Stay or Evacuate? The 80-Point Decision Matrix
The two most dangerous phrases in a crisis: "we will leave later" and "home is safest." This scoring system removes emotion from the most critical decision of the first 24 hours.
The Two Most Dangerous Phrases
"We'll stay for now. If things get really bad, we'll leave then."
"It's safer at home. There's no need to go anywhere."
Both phrases share one structure: postponement. And postponing a decision in a collapse is itself a decision — with documented consequences. In Mariupol in 2022, those who evacuated in the first 3 days got out on open roads. Those who waited 10 days found the city encircled. The decision to stay or go must be made while you still have a real choice.
The Four Blocks (80 Points Total)
The decision is not an emotion. It is a calculation across four domains, each scored from 1 to 20.
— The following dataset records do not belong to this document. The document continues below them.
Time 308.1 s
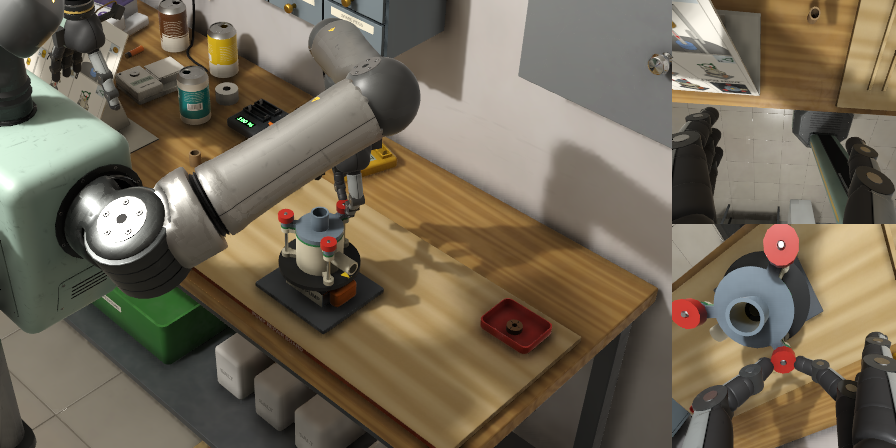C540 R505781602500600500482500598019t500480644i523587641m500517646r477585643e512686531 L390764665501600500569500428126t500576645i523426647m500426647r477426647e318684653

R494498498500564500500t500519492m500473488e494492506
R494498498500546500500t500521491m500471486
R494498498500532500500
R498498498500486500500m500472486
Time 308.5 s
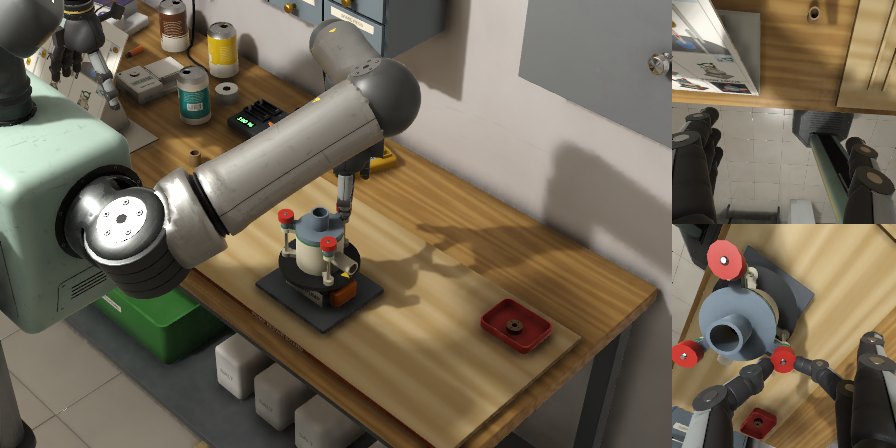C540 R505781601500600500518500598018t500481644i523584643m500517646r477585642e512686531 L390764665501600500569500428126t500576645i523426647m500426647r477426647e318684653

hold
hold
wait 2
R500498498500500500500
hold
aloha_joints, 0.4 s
Block 1 — Shelter Safety (max 20 pts)
- Physical threat (war, disaster, fire): none = 5, possible = 3, direct = 1
- Structural integrity: solid = 5, cracks but standing = 3, damaged = 1
- Defensibility: can lock/barricade = 5, partial = 3, cannot = 1
- Social environment: friendly neighbours = 5, neutral = 3, aggressive = 1
Block 2 — Supplies (max 20 pts)
- Food: 14+ days = 5, 7–14 days = 3, under 7 days = 1
- Water: same scale
- Medication (chronic conditions): 30+ days = 5, 14–30 = 3, under 14 = 1
- Resupply possibility: easy = 5, difficult = 3, impossible = 1
Block 3 — People (max 20 pts)
- Physical capability: all healthy = 5, elderly/children but mobile = 3, bedridden = 1
- Psychological stability: all stable = 5, some panic but manageable = 3, mass panic = 1
- Group size: 2–4 people (optimal) = 5, 5–7 = 3, alone or 8+ = 1
Block 4 — Evacuation Route (max 20 pts)
- Destination: specific place (relatives, country house) = 5, rough idea = 3, no plan = 1
- Distance: under 50 km = 5, 50–150 km = 3, over 150 km = 1
- Road conditions: passable = 5, congested but moving = 3, blocked = 1
- Transport: car + fuel = 5, car with limited fuel = 3, no car = 1
Reading Your Score
- 60–80: Stay. Shelter is safe, supplies adequate, group stable.
- 40–59: Gray zone. Prepare for both. Fortify and pack simultaneously.
- 20–39: Go. Evacuation is the safer option — act while the window is open.
- Under 20: Critical. Staying is fatal, leaving is nearly impossible. Find any way out.
Reassess Every 12–24 Hours
If your shelter safety has worsened, if supplies have dropped to under 3 days, if roads have deteriorated, or if an official evacuation order has been issued — score again. The correct decision at hour 6 may be the wrong decision at hour 36. Reassessment is not indecision; it is correct calibration.
The Gray Zone rule: do everything simultaneously. Fortify the shelter AND pack the Bug-Out Bag. If the decision later turns out to be "stay" — you have only lost a few hours of packing. If it is "go" — your bag is already ready.